Glowing monkeys promise to further medical research: scientists
Last Updated: Thursday, May 28, 2009 | 10:16 AM ET
The Associated Press
In this undated photo released Thursday by Tokyo-based NPG Nature Asia-Pacific, the feet of what is claimed to be the world's first transgenic marmoset infant are shown glowing under ultraviolet light. (E. Sasaki et al/NPG Nature Asia-Pacific/Associated Press)Scientists gave marmosets a gene that made their feet glow green, and one of the animals passed it along to its offspring — the first time that an added gene has been inherited by a monkey.
It was a milestone, experts said, that should make it easier to produce animals with versions of human disease for medical research.
Animals that get added genetic material are called transgenic. While researchers have long created transgenic mice and other animals by giving them extra genetic material, monkeys offer a promising avenue for medical studies because of their similarity to humans.
Researchers have added genes to rhesus macaques before by injecting embryos, but the new work is the first documentation that such genes can be passed along to future generations of monkeys.
That's important because it opens the door to creating colonies of transgenic monkeys by breeding, which would be far simpler than the cumbersome process of making each animal from scratch by injecting a gene into an embryo.

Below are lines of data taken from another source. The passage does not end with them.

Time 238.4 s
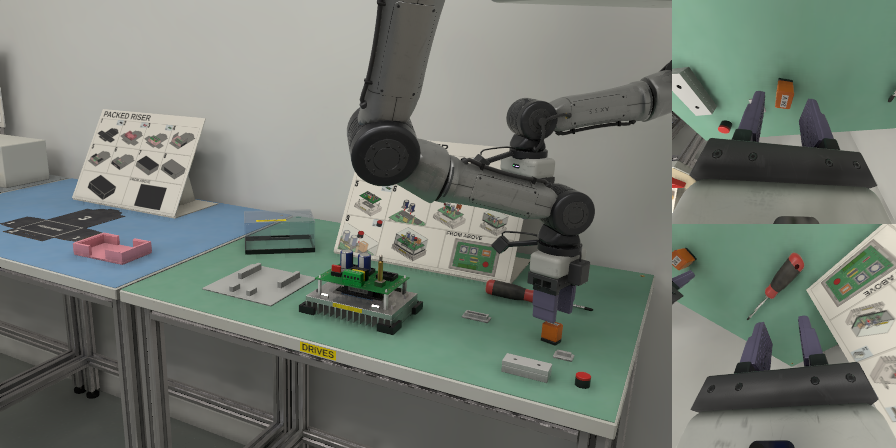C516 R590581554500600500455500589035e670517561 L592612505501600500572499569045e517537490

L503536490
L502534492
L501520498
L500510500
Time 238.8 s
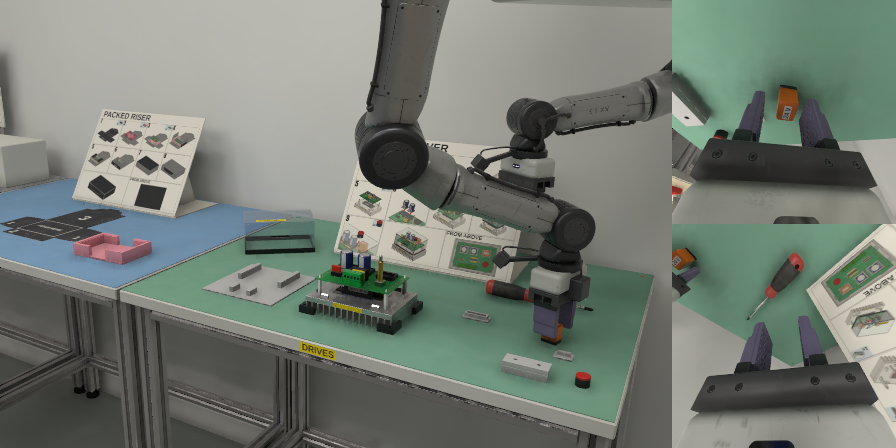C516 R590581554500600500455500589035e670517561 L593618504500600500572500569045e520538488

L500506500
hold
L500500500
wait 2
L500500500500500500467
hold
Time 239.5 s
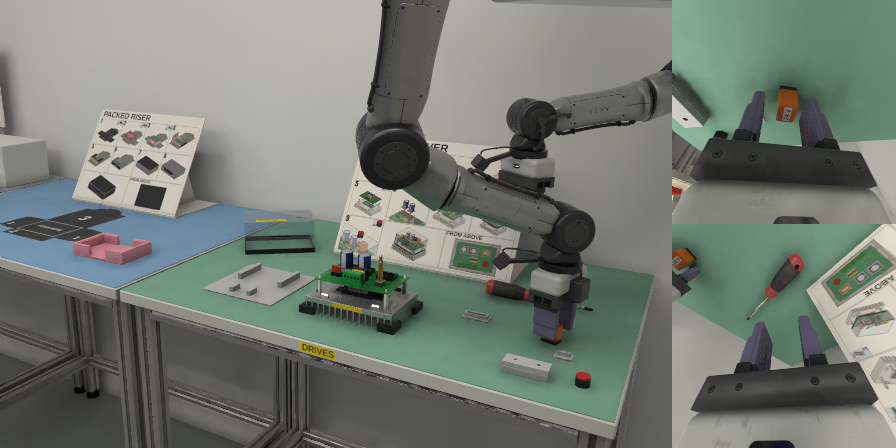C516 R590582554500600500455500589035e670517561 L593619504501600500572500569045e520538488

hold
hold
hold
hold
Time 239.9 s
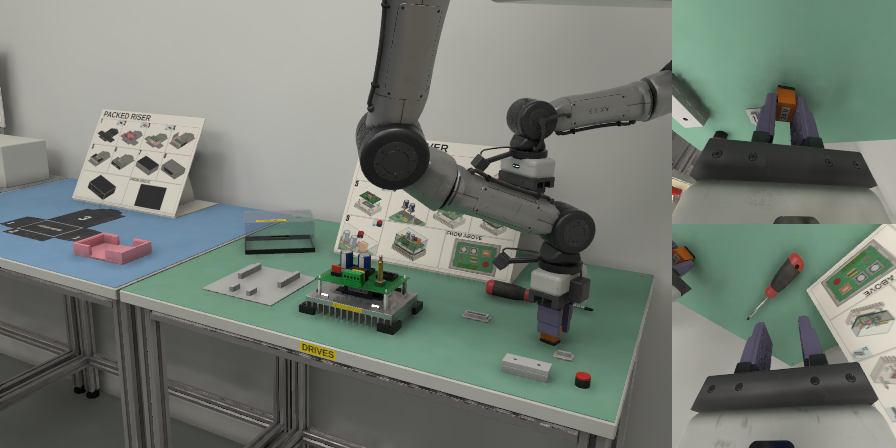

The work is reported in Thursday's issue of the journal Nature by scientists at the Central Institute for Experimental Animals in Kawasaki, Japan, and elsewhere in that country.
The researchers plan to use transgenic marmosets to study such conditions as Parkinson's disease and Lou Gehrig's disease, or ALS.
Anthony Chan of the Emory University School of Medicine in Atlanta said the result boosts his confidence that his transgenic macaques will also pass along their added genes to offspring, once they become old enough to reproduce.
For the study, the researchers used a gene that makes tissues glow under ultraviolet light, as an easy way to see where the gene is present. They put the gene in a virus that would insert it into the DNA of cells, and then injected the virus into marmoset embryos.
From these embryos, five healthy marmosets were born. All showed evidence of having inherited the gene.
Later, one of those animals fathered a male by test-tube fertilization. The gene was shown to be active in the offspring's skin.
"The birth of this transgenic marmoset baby is undoubtedly a milestone," Gerald Schatten of the University of Pittsburgh School of Medicine and a colleague wrote in a Nature commentary.
Transgenic marmosets could be useful for studying infectious diseases, immunology and neurological disorders as well as some genetic disorders like muscular dystrophy, they wrote. But marmoset biology differs enough from humans to prevent study of other disorders like AIDS and tuberculosis, which can be approached instead through other monkeys that are more closely related to humans, they wrote.